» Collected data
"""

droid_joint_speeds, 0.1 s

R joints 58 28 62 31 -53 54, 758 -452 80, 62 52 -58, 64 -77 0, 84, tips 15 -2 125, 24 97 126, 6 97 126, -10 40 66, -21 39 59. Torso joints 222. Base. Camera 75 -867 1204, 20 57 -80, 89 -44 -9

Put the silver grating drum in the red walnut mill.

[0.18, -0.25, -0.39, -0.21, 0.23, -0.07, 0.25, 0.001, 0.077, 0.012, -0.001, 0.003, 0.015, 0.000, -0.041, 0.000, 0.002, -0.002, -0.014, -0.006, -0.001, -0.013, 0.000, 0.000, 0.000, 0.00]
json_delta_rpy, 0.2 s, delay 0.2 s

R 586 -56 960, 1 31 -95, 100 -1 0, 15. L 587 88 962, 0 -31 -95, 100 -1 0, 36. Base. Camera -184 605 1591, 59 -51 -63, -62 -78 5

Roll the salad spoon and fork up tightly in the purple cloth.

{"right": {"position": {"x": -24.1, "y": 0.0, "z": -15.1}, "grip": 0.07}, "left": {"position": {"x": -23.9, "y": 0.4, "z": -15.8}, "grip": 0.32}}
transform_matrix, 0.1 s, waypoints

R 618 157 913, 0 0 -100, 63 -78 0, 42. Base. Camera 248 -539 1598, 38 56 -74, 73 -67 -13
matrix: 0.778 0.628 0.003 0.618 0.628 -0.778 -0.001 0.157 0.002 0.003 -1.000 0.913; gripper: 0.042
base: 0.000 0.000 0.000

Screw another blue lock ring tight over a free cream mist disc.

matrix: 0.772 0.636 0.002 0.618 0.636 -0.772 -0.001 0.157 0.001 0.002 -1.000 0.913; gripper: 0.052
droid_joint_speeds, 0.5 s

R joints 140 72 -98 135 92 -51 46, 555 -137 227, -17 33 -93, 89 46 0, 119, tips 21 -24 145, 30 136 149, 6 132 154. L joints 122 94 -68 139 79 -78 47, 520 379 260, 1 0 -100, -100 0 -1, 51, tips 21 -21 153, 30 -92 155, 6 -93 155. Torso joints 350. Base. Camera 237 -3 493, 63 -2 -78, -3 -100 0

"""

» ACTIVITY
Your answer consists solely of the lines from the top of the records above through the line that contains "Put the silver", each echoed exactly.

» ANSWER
droid_joint_speeds, 0.1 s

R joints 58 28 62 31 -53 54, 758 -452 80, 62 52 -58, 64 -77 0, 84, tips 15 -2 125, 24 97 126, 6 97 126, -10 40 66, -21 39 59. Torso joints 222. Base. Camera 75 -867 1204, 20 57 -80, 89 -44 -9

Put the silver grating drum in the red walnut mill.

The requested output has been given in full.